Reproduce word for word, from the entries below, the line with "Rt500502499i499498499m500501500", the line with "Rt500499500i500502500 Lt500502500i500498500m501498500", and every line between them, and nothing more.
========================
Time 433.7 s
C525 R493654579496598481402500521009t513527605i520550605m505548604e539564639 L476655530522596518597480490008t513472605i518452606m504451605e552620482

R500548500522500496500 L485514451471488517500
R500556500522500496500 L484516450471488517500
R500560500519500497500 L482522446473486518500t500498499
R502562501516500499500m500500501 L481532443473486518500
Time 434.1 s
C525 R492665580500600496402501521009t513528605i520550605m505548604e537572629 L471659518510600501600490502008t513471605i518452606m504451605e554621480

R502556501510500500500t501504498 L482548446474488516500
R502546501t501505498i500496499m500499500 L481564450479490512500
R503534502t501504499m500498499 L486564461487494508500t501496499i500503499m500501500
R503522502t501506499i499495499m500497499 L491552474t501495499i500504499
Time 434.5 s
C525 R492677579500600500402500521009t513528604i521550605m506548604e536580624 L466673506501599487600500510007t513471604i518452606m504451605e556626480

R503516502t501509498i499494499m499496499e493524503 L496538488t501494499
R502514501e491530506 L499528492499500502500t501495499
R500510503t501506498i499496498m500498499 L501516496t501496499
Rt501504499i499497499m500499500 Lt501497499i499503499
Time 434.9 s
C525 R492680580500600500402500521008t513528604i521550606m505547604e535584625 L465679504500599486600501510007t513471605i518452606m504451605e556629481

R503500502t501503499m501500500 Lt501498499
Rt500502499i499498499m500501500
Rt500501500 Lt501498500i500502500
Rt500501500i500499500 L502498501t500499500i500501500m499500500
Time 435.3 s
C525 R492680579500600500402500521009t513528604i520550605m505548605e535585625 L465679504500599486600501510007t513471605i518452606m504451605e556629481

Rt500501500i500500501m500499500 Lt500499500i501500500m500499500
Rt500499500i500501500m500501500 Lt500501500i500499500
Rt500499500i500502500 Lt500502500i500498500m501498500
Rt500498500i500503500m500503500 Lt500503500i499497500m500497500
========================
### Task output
Rt500502499i499498499m500501500
Rt500501500 Lt501498500i500502500
Rt500501500i500499500 L502498501t500499500i500501500m499500500
Time 435.3 s
C525 R492680579500600500402500521009t513528604i520550605m505548605e535585625 L465679504500599486600501510007t513471605i518452606m504451605e556629481

Rt500501500i500500501m500499500 Lt500499500i501500500m500499500
Rt500499500i500501500m500501500 Lt500501500i500499500
Rt500499500i500502500 Lt500502500i500498500m501498500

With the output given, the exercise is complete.